But the CIC filter eliminates the 1/D factor, which would seem to entail a much larger estimation of the slope. I know I'm missing something here; I just don't know what it is.
-Phil

That's confusing to me, too.

The crucial text is "If we condense the delay-line representation and ignore the 1/D scaling in Figure 2b we obtain the classic form of a 1st-order CIC filter, whose cascade structure is shown in Figure 2c."

Remember the motivation for CIC's is fast fixed-point decimation or interpolation, where you trade sample rate for
bits, so you don't actually want to throw away those bits - for instance 8 bit samples decimated by a factor of 256 needs 16 bits to represent without information loss.

Also the trick with 2's complement overflow during repeated integration not mattering crucially depends on no division or
shift-right operations.

Not really sure what point you are making - the signal people have devoted decades to measuring exists and has structure. Otherwise the more you observed the background the more uniform it would become. Averaged more and more the observations converge to a more and more accurate image. This is completely analogous with photons striking a CCD in a digital camera during the shutter time of taking a picture of some clouds!

The analogy is not perfect. The difference: a CCD has a certain size of a cell and collects photons at a low light level. So step by step the charge in a cell is accumulated and finally the noise is cancelled out. This is noise reduction with square root of events. In the case of the background, more sensitive detectors bring a better resolution of temperature measured and in the same moment the aperture is smaller, so the resolution of the detection angle is better, that means: if two spots of different temperature now can be separated, instead of a mean temperature you now measure high and low temperature. But you have to understand: what you measure in the back ground radiation is a very low level of microwave energy. The spectrum of this energy is assumed to be a black body radiation. Means: you put a model into the evaluation of your signal. Black body radiation has a maximum in energy density. As the position of the maximum relates to the temperature, in the same moment the flat top means the location of the maximum is hard to determine, you have to measure a second frequency, which necessarily is of less amplitude, to determine the relation and so the temperature of an equivalent black body radiation is determined.
In the end, as it turns out, there are very small spacial fluctuations in the temperature of the radiation, we see a picture, that reminds to the structure, we know from nuclear bombs or vulcano eruptions and so we infer the structure really is the echo of a big bang AND the structure is somehow related with the distribution of galaxies in the universe and everything fits together nicely. That is science: have a theory and find a similarity with your observations. Scientific effort is independent of wind and rain.
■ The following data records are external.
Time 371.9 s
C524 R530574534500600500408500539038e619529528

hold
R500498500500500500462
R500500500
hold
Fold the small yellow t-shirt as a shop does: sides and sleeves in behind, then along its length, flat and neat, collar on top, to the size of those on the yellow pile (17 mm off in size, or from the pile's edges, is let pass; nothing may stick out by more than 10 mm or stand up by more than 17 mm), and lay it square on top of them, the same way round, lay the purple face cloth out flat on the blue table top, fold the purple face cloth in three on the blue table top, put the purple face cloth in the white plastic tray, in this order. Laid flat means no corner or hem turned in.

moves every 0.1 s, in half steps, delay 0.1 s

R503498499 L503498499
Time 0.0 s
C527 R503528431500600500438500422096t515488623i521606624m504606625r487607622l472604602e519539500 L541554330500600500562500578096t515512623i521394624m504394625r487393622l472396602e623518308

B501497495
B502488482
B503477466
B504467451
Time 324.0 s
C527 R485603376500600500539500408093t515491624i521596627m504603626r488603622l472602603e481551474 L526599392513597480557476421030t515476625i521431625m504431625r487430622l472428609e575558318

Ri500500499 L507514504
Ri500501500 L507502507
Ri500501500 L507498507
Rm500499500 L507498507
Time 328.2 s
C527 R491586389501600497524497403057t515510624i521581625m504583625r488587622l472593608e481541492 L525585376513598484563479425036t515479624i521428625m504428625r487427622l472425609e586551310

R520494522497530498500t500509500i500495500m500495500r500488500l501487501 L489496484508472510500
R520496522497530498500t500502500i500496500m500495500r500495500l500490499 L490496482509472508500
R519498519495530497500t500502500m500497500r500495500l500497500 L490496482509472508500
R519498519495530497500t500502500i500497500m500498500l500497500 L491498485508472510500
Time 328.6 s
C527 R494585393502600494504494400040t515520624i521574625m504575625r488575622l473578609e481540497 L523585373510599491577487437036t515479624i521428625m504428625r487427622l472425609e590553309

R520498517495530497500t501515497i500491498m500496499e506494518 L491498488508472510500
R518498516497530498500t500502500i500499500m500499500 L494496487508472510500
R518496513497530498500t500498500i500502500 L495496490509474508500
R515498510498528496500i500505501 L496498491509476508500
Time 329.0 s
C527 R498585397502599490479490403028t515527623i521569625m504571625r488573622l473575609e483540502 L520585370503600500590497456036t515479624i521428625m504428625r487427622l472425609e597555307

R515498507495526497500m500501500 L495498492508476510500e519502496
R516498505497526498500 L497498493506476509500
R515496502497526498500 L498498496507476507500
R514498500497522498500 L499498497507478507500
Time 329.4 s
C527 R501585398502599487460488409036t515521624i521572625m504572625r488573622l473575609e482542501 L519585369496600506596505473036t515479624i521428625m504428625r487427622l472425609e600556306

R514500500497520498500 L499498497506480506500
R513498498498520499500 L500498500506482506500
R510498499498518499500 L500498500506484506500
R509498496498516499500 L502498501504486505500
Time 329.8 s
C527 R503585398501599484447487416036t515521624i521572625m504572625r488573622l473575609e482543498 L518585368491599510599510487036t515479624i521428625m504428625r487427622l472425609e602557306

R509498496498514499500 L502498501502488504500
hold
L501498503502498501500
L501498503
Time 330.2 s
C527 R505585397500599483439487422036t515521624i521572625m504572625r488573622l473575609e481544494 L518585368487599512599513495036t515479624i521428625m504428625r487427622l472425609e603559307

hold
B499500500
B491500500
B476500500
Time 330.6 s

We should come back to the original problem: There is a signal overlayed by noise. By definition: the signal is what we want to see, the noise is what we want to exclude or separate. A convential filter removes the noise. So we do not know, how the noise is structured, the information about noise is lost. A filter is nothing but an amplifier with different amplification for different frequencies. Frequencies not influenced by the filter don't show phase shift, those suppressed also do not show phase shift, as they are no longer present. But as a delta peak or spike contains any frequency, filtering the high frequencies of the spike keeps the low frequencies that now are not different from the signal. If we are able to determine the spectrum of the noise we removed (substracting from the original signal the filtered signal) we now can see, what frequencies in the spike we miss and remove those frequencies from the filtered signal and add them to the noise filtered out. Now the noise should look exaktly the way we expect a spike to look like.
But, as I mentioned before: we always need a model of what the signal is or what the noise looks like, in this case we can create an optimal noise suppression or signal recovery. The most common way to do this is not to determine the signal, but to determine the noise. We correlate a noise model (a spike of given form) to the measured signal and remove the noise model multiplied by the correlation coefficient from the measured signal. That is a perfect solution in terms of the accuracy of the noise model event when the signal contributes to the noise spectra.
This said it's a question what your goal is: a real time filter with a phase shift as low as possible, or a post mortem analysis, that allows to compute for infinity to have the ultimate solution.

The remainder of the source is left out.